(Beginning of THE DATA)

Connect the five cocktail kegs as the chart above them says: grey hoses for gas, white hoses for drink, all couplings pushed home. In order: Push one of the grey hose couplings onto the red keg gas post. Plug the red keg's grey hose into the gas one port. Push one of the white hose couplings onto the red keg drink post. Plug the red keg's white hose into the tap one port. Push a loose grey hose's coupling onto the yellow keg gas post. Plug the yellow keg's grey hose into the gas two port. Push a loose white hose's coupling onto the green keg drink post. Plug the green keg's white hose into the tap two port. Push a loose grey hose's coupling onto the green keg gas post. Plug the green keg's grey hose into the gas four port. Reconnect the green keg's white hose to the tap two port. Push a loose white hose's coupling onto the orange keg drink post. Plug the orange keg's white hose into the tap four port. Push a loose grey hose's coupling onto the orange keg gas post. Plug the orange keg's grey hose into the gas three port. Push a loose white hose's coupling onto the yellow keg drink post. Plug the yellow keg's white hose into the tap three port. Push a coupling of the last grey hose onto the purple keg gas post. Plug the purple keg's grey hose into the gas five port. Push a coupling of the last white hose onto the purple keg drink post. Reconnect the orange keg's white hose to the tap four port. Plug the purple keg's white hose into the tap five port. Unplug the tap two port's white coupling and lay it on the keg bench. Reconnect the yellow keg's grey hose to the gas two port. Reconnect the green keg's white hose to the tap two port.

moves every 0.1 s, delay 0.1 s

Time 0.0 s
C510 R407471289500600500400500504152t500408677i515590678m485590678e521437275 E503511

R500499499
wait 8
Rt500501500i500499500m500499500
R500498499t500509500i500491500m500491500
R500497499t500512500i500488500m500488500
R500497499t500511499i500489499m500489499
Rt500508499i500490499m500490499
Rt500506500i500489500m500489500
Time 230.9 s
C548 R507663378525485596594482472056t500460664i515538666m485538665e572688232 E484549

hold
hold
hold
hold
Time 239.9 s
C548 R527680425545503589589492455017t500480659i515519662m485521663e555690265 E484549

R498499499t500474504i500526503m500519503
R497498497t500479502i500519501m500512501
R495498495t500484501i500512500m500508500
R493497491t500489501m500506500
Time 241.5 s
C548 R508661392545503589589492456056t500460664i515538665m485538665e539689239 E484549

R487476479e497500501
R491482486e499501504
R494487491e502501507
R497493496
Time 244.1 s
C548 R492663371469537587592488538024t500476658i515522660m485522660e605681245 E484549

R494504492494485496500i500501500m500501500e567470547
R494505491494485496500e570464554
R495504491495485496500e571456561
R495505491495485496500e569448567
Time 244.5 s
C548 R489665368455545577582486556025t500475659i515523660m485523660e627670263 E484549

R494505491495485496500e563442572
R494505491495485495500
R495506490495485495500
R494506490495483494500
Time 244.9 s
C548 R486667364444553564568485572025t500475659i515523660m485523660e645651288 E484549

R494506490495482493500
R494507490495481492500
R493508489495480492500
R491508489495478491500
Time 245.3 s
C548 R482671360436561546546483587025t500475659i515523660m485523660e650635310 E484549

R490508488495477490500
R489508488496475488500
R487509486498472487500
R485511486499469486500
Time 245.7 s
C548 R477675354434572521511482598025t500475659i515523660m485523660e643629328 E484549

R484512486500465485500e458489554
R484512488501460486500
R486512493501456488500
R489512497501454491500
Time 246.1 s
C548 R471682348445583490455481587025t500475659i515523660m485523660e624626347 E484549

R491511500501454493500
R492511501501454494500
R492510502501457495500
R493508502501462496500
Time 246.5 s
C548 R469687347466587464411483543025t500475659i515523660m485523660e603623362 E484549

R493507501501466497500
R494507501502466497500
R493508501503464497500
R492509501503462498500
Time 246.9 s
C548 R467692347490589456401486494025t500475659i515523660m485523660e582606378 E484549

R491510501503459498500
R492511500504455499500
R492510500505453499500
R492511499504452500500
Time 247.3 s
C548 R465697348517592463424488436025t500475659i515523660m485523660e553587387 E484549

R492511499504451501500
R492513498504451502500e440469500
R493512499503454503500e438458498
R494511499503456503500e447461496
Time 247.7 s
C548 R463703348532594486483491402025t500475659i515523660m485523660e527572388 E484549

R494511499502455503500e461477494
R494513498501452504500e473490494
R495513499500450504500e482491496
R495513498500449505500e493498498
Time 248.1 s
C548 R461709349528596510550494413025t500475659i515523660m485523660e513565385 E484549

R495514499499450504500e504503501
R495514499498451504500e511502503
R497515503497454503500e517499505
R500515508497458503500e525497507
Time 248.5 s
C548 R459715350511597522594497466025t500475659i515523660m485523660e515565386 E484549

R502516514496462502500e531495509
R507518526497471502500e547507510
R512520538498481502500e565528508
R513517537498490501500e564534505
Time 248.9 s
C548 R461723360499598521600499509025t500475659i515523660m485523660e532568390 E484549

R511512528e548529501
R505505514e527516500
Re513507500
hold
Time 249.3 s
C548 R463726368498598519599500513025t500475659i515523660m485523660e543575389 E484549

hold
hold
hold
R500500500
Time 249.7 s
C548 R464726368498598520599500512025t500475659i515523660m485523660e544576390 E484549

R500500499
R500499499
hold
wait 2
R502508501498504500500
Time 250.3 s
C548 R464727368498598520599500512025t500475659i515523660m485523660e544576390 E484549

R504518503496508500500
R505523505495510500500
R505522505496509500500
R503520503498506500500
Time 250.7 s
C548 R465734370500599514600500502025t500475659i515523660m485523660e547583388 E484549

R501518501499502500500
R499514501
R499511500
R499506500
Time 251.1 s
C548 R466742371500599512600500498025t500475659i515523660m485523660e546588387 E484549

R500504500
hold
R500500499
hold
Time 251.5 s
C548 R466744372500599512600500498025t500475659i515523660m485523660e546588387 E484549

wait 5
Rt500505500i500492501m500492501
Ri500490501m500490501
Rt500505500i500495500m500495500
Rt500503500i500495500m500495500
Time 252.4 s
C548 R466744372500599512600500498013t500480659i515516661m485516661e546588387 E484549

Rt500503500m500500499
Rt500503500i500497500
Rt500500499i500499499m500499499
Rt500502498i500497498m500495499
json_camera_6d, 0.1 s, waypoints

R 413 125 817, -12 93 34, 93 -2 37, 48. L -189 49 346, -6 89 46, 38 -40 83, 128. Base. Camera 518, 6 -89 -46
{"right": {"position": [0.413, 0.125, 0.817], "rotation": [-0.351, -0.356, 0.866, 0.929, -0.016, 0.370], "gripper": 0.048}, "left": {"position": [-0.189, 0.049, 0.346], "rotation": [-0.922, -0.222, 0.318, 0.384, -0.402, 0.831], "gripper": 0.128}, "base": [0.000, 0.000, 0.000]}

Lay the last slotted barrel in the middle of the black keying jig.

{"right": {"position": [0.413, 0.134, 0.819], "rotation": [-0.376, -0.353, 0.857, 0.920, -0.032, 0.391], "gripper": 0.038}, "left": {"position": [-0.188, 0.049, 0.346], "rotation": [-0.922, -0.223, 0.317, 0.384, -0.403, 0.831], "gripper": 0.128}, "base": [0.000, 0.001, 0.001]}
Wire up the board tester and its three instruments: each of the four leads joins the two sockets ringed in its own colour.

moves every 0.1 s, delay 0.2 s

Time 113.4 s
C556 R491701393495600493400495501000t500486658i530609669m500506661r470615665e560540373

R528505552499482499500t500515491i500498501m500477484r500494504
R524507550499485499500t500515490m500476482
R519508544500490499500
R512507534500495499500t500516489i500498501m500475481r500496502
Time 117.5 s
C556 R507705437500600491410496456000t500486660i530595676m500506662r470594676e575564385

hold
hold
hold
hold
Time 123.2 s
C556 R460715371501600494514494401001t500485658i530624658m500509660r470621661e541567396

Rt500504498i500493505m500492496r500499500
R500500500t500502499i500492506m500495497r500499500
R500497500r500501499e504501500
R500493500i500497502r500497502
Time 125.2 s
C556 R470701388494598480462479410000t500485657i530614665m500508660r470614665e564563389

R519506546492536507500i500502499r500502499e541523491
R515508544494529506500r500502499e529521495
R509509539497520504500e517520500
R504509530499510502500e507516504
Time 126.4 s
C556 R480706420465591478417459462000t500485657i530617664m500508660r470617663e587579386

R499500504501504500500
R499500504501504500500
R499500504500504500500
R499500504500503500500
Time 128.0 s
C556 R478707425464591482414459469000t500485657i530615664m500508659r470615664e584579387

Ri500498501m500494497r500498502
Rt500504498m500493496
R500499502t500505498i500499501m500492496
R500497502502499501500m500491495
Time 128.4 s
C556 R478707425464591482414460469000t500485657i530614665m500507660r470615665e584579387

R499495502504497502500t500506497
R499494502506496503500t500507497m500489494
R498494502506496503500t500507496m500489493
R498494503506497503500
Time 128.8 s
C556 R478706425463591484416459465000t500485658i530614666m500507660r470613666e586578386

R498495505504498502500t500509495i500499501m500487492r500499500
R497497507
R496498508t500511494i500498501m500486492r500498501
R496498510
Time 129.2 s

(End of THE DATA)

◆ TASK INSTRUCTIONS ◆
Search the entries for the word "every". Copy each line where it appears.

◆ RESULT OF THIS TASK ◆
moves every 0.1 s, delay 0.1 s
moves every 0.1 s, delay 0.2 s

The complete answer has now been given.